Sono trascorsi solo
due mesi dal cinque di novembre, il giorno della fiaccolata
contro l’occupazione militare della frazione Urbiano
di Mompantero. Due mesi molto lunghi, come sanno esser lunghi
i tempi quando, all’improvviso, tutto va più
in fretta e il quotidiano, normalmente misurato da chi decide
per tutti e a tutti impone la giornata scandita secondo i
ritmi del lavoro, della produzione e del consumo, si spezza
per far posto al tempo della lotta e della libertà.
Capita di rado, ma capita.
La cronaca di quella fiaccolata chiudeva su questa rivista
il racconto degli ultimi mesi della lotta contro il Tav in
Val Susa. Già allora l’addensarsi degli avvenimenti
rendeva difficile districare la descrizione degli eventi,
necessariamente di parte, dall’analisi della complessa
partita tra la lobby tavista e alcune decine di migliaia di
uomini, donne e bambini decisi a non mollare.

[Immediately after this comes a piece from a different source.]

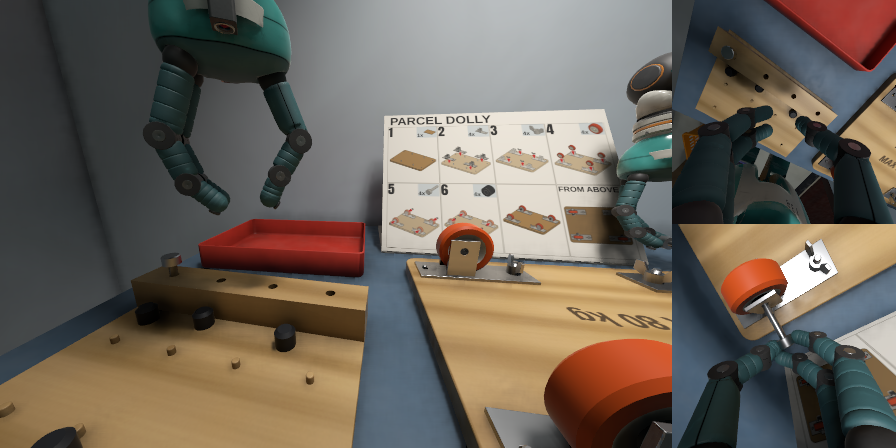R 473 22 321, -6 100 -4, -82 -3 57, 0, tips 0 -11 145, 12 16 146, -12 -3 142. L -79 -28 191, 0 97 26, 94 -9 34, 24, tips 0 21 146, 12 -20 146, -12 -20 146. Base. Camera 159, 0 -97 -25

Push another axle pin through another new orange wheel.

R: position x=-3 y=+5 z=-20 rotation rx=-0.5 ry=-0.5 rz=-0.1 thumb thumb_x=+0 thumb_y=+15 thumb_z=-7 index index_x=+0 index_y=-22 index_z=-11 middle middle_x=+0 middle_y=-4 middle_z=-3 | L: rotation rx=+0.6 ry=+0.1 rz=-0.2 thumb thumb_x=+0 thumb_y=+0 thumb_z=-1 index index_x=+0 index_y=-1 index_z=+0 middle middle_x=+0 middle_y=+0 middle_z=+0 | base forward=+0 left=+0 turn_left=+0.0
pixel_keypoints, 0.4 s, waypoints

Da allora di acqua sotto i ponti della Dora ne è passata
tanta.
La Val Susa, un nome che per la maggior parte degli italiani
era mera e vaga indicazione geografica, è divenuta
un caso nazionale, occupando le prime pagine dei giornali
e aggiudicandosi un posto di rilievo nei telegiornali e sui
rotocalchi.
Lo sciopero generale
Lo sciopero generale del 16 novembre, proclamato nei giorni
immediatamente successivi all’occupazione dei terreni
di Mompantero, in località Seghino, ha coinvolto l’intera
valle, nonostante il giorno precedente la Commissione di garanzia
lo avesse dichiarato illegale, intimando alla Cub, il sindacato
di base che lo aveva proclamato, di revocarlo. Ma le norme
antisciopero poco potevano contro la volontà di costruire
un’iniziativa di lotta che, bloccando per un’intera
giornata la Valle, rendesse evidente la coralità di
un’opposizione che non si è lasciata intimorire
neppure dalla polizia e dalle continue minacce del Ministero
dell’Interno, che a intervalli regolari ha continuato
ad invocare scenari di violenza e distruzione per la presenza
di pericolosi anarchici infiltrati in valle. Una vecchia tattica,
quella di mettere in difficoltà un movimento in crescita,
tentando di creare una divisione tra i buoni, quelli della
protesta democratica e i cattivi, gli anarchici violenti,
il babau da sbandierare in ogni occasione. Una tattica che
sinora non ha dato frutti, anche perché in Val Susa
tanta gente ha imparato a toccare le cose con le proprie mani,
ad andare al cuore delle questioni, a non farsi abbindolare
dalla chiacchiere del Ministro di turno. Sia questo il Lunardi
degli “affari di famiglia” o il Pisanu con l’ossessione
degli anarchici.
Quel 16 novembre tutta la Valle si è fermata: solo
i treni passavano e, rallentando al massimo nei punti in cui
la ferrovia corre parallela e vicina alla strada, i macchinisti
fischiavano a lungo mentre dai finestrini i passeggeri salutavano
a pugno chiuso e sventolando bandiere No-Tav. Tutte le fabbriche
della valle (5.000 addetti), tutti gli esercizi commerciali,
compresi bar e distributori, tutte le scuole, uffici postali,
banche, officine artigiane, allevamenti, erano chiusi. Sulle
porte dei negozi bandiere e cartelli No-Tav e la scritta:
“Per una valle viva, oggi sciopero: No Tav”.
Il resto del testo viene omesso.